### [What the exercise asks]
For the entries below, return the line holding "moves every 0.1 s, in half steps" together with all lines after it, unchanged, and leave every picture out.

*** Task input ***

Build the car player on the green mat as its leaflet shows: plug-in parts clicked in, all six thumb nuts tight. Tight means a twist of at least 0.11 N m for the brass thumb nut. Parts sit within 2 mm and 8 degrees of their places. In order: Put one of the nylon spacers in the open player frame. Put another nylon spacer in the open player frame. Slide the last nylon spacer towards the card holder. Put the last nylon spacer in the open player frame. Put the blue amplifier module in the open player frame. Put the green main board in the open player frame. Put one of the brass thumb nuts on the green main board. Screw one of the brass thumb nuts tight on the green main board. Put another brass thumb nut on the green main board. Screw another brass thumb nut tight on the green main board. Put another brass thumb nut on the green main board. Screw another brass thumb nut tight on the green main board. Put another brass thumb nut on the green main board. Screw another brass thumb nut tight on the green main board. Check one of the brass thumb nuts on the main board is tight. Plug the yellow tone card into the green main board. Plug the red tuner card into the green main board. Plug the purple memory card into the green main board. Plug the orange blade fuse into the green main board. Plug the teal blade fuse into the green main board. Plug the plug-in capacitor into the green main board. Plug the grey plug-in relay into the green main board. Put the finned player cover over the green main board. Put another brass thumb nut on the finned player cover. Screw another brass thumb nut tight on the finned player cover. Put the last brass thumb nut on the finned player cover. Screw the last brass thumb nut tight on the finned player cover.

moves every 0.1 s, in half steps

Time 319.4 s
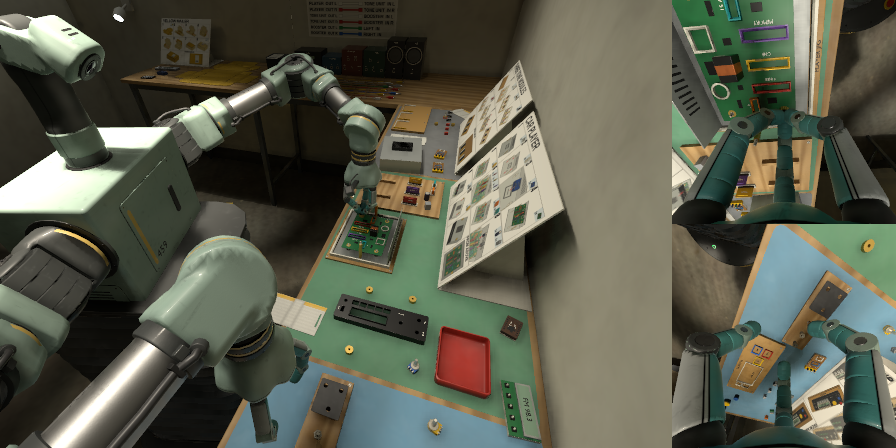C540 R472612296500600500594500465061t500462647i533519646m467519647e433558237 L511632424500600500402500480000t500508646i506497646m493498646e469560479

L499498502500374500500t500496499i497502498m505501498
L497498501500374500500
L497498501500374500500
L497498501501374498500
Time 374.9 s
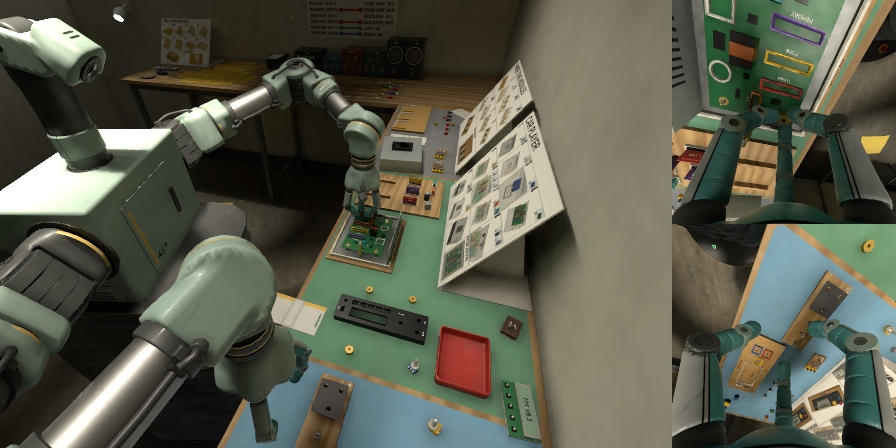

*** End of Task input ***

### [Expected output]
moves every 0.1 s, in half steps

Time 319.4 s
C540 R472612296500600500594500465061t500462647i533519646m467519647e433558237 L511632424500600500402500480000t500508646i506497646m493498646e469560479

L499498502500374500500t500496499i497502498m505501498
L497498501500374500500
L497498501500374500500
L497498501501374498500
Time 374.9 s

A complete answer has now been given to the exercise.